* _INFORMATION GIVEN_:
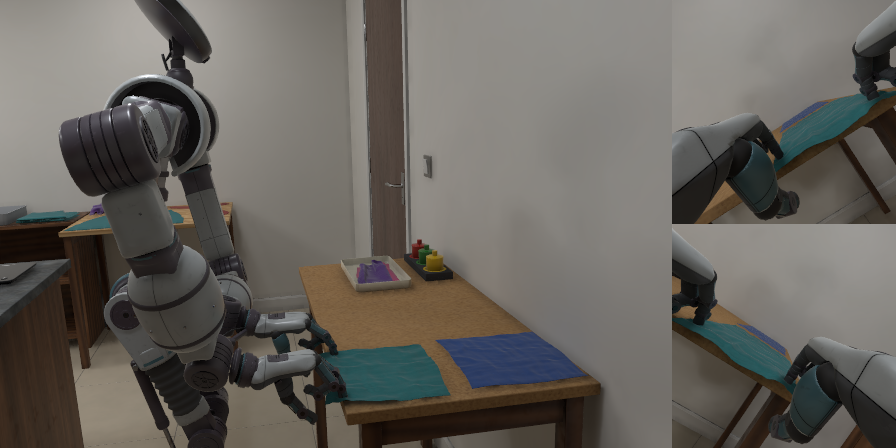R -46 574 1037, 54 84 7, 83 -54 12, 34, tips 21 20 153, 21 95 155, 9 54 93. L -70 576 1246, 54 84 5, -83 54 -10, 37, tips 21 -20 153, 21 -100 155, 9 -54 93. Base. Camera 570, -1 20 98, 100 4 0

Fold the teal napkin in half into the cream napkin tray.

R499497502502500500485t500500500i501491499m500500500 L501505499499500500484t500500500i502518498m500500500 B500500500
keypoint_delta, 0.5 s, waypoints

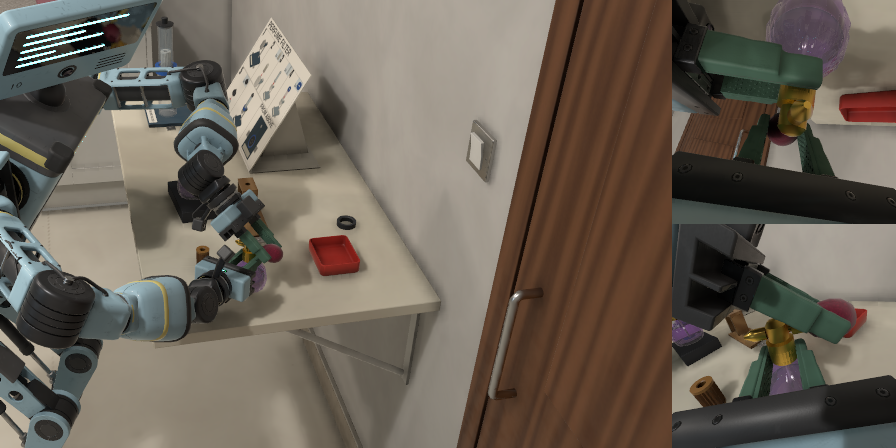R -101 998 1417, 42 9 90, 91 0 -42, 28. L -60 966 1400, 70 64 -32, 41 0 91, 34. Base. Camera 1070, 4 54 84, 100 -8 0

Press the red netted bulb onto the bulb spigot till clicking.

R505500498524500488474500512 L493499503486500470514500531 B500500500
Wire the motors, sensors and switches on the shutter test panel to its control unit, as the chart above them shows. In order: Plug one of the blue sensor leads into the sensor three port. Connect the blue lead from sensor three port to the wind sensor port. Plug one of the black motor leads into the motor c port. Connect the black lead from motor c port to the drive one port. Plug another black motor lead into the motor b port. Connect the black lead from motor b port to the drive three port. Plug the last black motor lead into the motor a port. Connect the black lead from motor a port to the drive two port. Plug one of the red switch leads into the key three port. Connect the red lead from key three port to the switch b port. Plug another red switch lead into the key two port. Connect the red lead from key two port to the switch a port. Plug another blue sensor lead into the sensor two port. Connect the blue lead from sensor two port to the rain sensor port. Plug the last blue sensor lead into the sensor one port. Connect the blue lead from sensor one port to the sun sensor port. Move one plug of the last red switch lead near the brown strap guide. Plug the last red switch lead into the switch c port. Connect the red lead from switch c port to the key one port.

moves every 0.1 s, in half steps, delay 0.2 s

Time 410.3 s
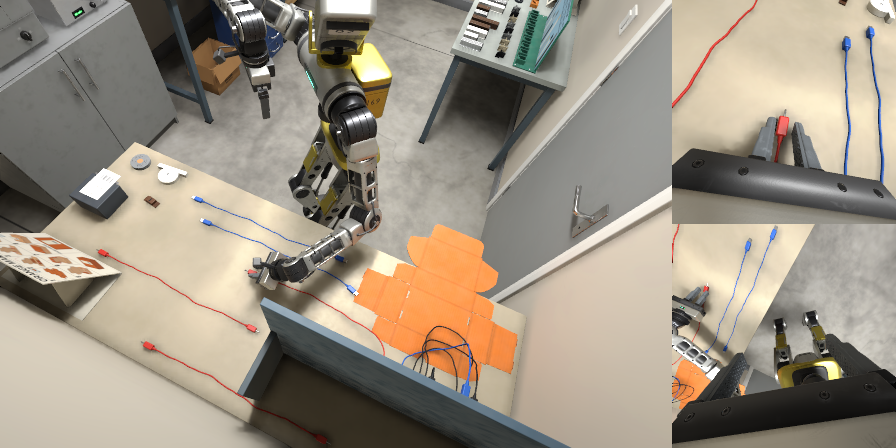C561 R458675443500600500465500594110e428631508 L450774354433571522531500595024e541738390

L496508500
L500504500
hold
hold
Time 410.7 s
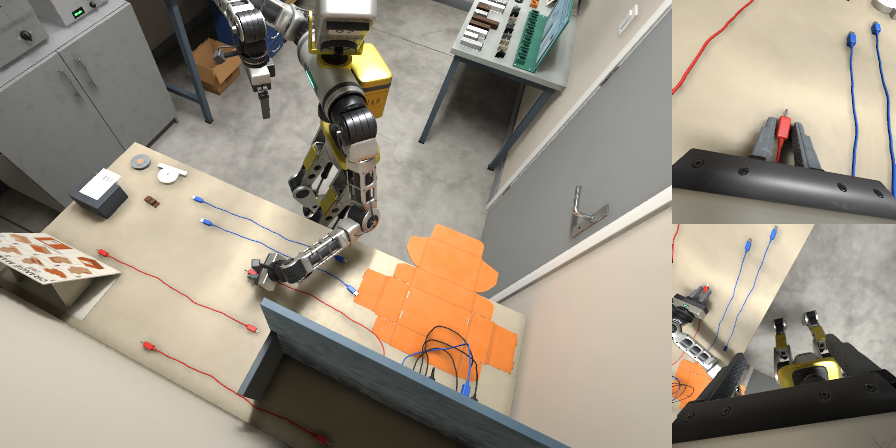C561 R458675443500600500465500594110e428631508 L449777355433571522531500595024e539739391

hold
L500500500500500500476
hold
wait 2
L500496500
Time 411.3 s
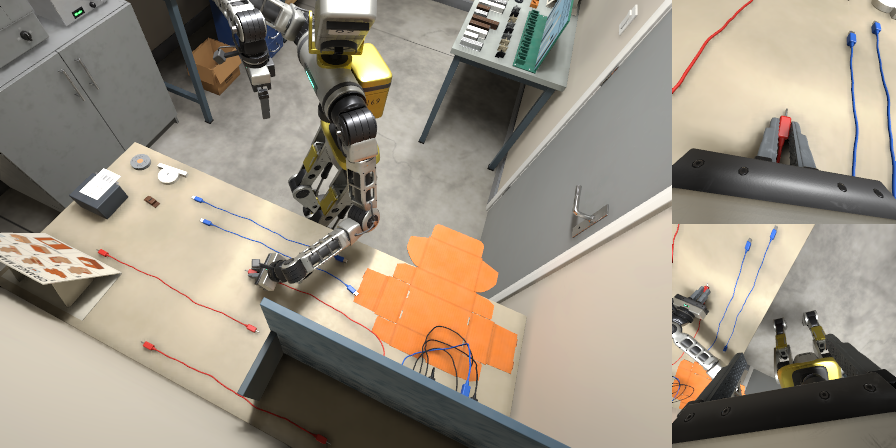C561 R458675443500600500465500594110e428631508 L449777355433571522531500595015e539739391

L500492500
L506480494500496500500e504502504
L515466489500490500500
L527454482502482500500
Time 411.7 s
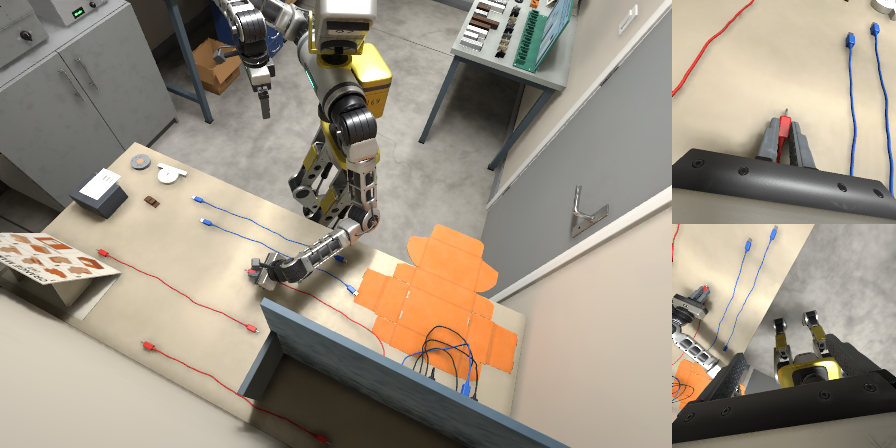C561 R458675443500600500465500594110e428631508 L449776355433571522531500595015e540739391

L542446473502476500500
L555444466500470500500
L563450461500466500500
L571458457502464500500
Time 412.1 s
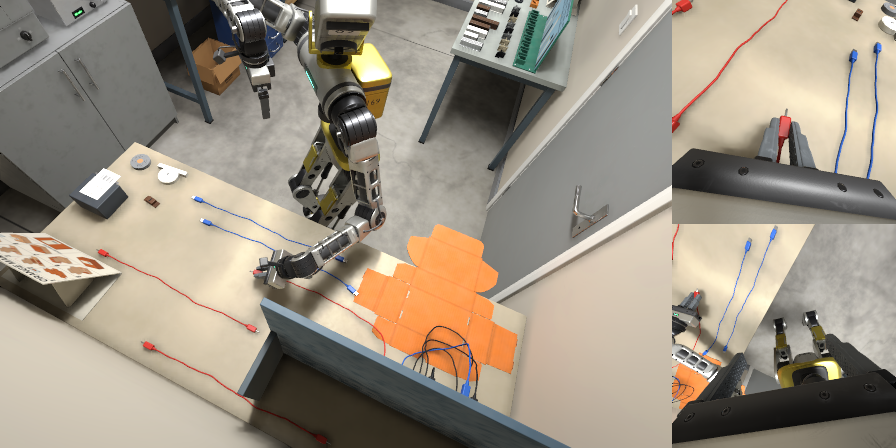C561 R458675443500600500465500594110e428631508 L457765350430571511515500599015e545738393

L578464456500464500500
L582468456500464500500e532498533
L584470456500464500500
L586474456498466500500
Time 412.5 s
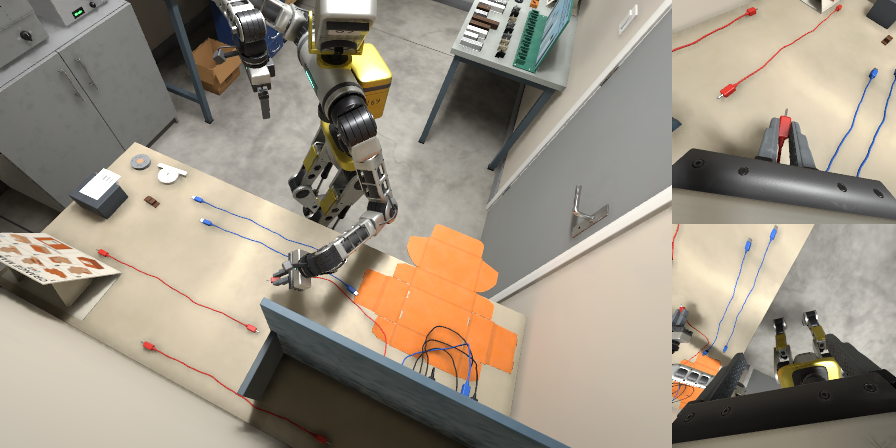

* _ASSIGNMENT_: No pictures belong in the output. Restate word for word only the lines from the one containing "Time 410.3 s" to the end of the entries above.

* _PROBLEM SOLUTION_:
Time 410.3 s
C561 R458675443500600500465500594110e428631508 L450774354433571522531500595024e541738390

L496508500
L500504500
hold
hold
Time 410.7 s
C561 R458675443500600500465500594110e428631508 L449777355433571522531500595024e539739391

hold
L500500500500500500476
hold
wait 2
L500496500
Time 411.3 s
C561 R458675443500600500465500594110e428631508 L449777355433571522531500595015e539739391

L500492500
L506480494500496500500e504502504
L515466489500490500500
L527454482502482500500
Time 411.7 s
C561 R458675443500600500465500594110e428631508 L449776355433571522531500595015e540739391

L542446473502476500500
L555444466500470500500
L563450461500466500500
L571458457502464500500
Time 412.1 s
C561 R458675443500600500465500594110e428631508 L457765350430571511515500599015e545738393

L578464456500464500500
L582468456500464500500e532498533
L584470456500464500500
L586474456498466500500
Time 412.5 s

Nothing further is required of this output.